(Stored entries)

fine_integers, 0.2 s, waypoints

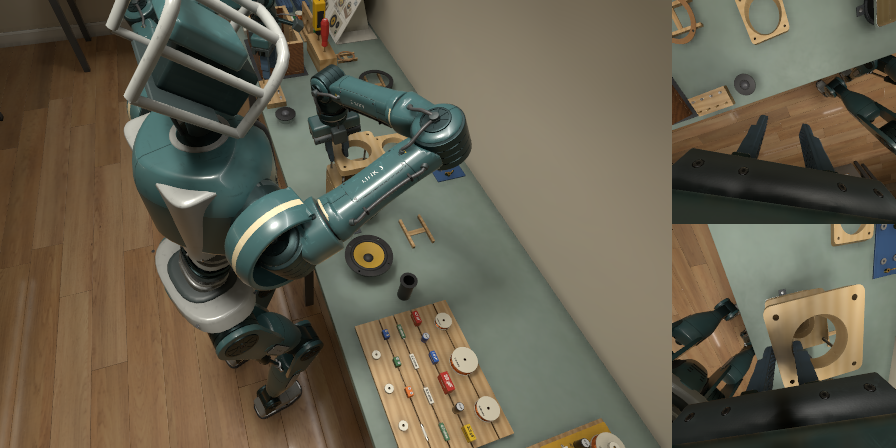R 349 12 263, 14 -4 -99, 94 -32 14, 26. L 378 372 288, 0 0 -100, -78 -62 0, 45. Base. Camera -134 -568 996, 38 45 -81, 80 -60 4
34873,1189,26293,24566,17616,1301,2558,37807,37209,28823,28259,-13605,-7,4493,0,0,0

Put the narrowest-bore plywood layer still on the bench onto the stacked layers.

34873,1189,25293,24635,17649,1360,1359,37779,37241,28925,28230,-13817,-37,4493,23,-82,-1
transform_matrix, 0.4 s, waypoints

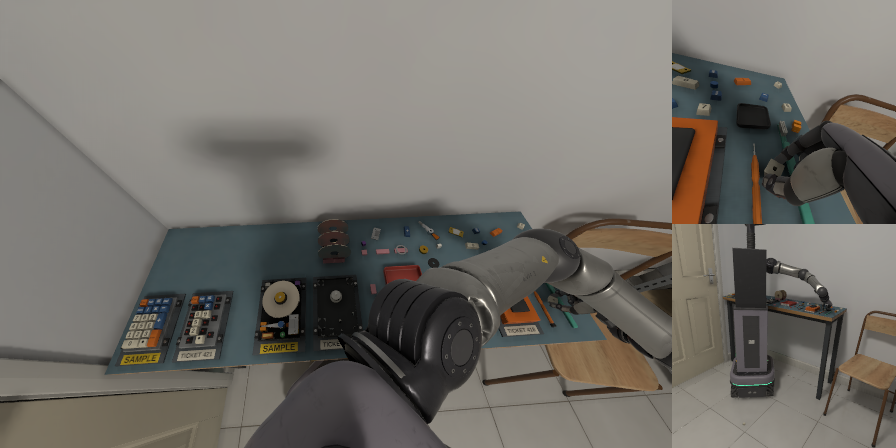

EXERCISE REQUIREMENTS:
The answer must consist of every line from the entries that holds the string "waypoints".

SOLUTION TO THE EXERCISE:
fine_integers, 0.2 s, waypoints
transform_matrix, 0.4 s, waypoints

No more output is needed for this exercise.